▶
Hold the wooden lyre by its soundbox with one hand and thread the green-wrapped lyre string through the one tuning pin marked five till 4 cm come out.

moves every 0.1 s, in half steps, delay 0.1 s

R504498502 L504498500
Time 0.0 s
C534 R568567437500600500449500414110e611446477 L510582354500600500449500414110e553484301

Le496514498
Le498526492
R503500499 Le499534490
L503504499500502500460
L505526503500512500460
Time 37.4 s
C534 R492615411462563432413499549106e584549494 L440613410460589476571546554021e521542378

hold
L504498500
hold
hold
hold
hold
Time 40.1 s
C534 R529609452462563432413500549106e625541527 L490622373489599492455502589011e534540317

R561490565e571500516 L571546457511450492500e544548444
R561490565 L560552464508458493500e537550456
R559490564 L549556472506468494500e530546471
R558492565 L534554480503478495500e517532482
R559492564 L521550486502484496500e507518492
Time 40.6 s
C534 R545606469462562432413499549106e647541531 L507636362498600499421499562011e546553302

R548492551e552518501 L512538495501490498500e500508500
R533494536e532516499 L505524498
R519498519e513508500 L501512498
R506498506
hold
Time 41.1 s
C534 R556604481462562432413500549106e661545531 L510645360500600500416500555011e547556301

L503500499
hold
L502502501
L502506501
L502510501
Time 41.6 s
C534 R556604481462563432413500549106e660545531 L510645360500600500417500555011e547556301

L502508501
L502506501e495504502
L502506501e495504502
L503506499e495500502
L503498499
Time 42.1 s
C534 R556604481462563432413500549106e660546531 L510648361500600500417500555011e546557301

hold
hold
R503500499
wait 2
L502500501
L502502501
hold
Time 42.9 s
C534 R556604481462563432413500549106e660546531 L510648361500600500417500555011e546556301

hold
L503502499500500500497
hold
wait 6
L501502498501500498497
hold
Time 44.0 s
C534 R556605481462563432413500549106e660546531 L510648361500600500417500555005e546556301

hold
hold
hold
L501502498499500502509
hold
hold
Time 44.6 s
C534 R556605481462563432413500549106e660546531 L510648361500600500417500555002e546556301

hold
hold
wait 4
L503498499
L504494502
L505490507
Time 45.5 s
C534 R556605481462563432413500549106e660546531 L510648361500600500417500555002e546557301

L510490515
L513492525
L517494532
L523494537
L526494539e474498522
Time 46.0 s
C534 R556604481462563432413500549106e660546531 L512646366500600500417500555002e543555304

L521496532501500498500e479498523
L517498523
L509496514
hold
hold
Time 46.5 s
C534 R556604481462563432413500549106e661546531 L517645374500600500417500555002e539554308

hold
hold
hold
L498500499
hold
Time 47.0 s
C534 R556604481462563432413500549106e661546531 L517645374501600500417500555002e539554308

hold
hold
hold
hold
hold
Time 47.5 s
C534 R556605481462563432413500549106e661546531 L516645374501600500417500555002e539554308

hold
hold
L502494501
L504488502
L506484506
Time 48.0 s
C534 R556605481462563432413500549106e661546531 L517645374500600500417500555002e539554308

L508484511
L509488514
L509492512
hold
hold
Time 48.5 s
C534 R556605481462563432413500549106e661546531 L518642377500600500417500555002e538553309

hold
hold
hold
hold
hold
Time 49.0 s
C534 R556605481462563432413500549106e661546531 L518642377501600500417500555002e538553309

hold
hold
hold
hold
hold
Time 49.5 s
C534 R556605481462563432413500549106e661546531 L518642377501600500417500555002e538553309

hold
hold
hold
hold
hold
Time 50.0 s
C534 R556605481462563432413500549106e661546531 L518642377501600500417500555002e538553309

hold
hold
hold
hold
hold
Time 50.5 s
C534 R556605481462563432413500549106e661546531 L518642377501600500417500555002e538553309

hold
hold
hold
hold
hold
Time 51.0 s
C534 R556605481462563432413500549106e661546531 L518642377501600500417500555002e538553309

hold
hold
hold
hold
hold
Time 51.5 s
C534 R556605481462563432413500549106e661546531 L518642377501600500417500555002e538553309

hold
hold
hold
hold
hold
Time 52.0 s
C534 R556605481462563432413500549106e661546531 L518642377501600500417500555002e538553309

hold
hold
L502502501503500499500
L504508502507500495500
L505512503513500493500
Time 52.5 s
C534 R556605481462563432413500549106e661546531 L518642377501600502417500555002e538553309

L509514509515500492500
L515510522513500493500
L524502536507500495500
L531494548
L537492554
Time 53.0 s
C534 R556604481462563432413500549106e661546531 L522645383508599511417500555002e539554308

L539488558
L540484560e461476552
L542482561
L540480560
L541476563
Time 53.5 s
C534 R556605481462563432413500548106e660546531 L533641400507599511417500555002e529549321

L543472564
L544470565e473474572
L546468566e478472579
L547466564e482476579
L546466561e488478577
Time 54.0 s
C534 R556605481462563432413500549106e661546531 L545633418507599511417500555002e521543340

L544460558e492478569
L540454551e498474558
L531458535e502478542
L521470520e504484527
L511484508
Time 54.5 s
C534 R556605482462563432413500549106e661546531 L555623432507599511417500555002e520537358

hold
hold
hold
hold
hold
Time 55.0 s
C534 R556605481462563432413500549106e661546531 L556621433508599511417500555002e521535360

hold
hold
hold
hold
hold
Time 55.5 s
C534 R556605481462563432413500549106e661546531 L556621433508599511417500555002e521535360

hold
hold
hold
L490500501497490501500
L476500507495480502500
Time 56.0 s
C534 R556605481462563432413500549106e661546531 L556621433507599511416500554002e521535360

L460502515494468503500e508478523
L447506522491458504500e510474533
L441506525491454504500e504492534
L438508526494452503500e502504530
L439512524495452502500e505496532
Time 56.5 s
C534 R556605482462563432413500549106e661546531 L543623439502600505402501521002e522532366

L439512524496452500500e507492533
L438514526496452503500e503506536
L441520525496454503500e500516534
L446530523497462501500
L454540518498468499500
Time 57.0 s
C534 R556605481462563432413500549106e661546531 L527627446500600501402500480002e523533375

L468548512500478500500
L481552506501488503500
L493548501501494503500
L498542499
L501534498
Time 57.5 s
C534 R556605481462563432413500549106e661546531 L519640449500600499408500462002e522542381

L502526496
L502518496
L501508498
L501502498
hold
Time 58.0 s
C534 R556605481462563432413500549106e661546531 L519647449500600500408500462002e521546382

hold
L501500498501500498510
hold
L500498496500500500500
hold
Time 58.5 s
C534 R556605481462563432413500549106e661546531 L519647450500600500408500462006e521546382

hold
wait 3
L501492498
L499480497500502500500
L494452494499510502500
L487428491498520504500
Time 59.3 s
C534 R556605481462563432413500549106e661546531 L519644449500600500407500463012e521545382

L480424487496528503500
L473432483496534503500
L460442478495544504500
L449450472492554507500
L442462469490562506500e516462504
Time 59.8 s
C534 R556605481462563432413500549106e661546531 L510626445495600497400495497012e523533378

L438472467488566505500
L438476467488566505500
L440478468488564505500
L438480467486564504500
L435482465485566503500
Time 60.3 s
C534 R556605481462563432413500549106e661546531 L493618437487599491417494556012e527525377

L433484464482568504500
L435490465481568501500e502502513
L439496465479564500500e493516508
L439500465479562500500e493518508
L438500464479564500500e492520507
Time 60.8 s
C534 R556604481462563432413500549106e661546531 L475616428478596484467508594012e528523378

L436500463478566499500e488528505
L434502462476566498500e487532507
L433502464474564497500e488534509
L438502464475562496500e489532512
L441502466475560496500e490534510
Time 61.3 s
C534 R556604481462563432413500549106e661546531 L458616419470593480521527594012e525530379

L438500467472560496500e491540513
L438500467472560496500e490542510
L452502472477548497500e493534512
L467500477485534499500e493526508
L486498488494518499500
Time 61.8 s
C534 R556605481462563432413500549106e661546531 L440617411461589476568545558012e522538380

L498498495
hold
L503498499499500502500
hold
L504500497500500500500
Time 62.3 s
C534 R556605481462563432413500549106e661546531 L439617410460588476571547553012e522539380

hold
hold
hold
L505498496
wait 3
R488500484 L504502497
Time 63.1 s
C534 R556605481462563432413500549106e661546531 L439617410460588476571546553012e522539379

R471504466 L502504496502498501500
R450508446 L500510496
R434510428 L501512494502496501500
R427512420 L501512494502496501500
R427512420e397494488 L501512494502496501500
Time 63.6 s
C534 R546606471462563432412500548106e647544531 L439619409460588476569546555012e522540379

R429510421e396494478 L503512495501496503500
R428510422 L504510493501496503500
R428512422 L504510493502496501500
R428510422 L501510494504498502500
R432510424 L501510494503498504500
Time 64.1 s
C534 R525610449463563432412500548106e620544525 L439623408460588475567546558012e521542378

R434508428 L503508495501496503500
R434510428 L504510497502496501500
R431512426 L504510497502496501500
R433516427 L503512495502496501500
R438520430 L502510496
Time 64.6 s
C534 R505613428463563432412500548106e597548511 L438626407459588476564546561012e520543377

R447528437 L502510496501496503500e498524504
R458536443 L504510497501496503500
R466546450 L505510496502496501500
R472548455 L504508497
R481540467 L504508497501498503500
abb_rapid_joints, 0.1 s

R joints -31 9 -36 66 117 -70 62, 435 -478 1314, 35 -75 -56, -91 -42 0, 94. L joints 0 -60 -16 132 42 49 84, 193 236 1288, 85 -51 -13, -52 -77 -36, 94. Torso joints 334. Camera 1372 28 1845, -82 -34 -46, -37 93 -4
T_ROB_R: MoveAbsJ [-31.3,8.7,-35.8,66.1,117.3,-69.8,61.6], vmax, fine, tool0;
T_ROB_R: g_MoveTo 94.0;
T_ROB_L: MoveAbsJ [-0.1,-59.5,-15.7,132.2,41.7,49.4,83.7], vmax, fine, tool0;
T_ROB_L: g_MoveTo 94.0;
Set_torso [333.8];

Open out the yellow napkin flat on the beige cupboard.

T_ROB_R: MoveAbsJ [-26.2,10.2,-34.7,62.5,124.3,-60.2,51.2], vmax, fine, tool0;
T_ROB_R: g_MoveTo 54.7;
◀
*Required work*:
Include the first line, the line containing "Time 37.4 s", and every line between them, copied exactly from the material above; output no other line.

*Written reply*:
Hold the wooden lyre by its soundbox with one hand and thread the green-wrapped lyre string through the one tuning pin marked five till 4 cm come out.

moves every 0.1 s, in half steps, delay 0.1 s

R504498502 L504498500
Time 0.0 s
C534 R568567437500600500449500414110e611446477 L510582354500600500449500414110e553484301

Le496514498
Le498526492
R503500499 Le499534490
L503504499500502500460
L505526503500512500460
Time 37.4 s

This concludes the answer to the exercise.